Extended Fiedler's inequality to multigraphs involving maximum edge multiplicity.

Proved that for regular multigraphs, algebraic connectivity bounds vertex connectivity.

Constructed examples showing the bounds are tight.

Abstract

Let $\mu_2(G)$ be the second smallest Laplacian eigenvalue of a graph $G$. The vertex connectivity of $G$, written $\kappa(G)$, is the minimum size of a vertex set $S$ such that $G-S$ is disconnected. Fiedler proved that $\mu_2(G) \le \kappa(G)$ for a non-complete simple graph $G$; for this reason $\mu_2(G)$ is called the "algebraic connectivity" of $G$. We extend his result to multigraphs. For a pair of vertices $u$ and $v$, let $m(u,v)$ be the number of edges with endpoints $u$ and $v$. For a vertex $v$, let $m(v)=\max_{u \in N(v)} m(v,u)$, where $N(v)$ is the set of neighbors of $v$, and let $m(G)=\max_{v \in V(G)} m(v)$. We prove that for any multigraph $G$ whose underlying graph is not a complete graph, $\mu_2(G) \le \kappa(G) m(G)$. We also prove that for any $d$-regular multigraph $G$ whose underlying graph is not the complete graph with 2 vertices, if $\mu_2(G) > \frac d4$, then $G$ is 2-connected.
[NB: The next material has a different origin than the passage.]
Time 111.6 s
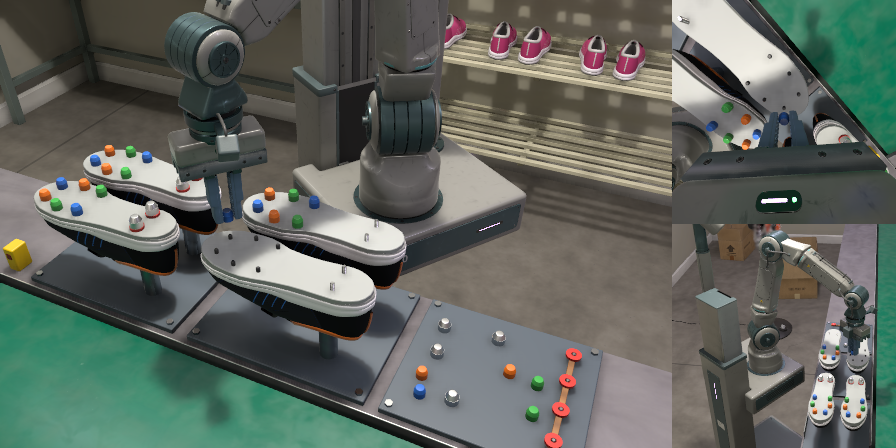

For $t\ge2$ and infinitely many $d$, we construct $d$-regular multigraphs $H$ with $\mu_2(H)=d$, $\kappa(H)=t$, and $m(H)=\frac dt$. These graphs show that the inequality $\mu_2(G) \le \kappa(G) m(G)$ is sharp. In addition, we prove that if $G$ is a $d$-regular multigraph whose underlying graph is not a complete graph, then $\mu_2(G) \le d$; equality holds for the graphs in the construction.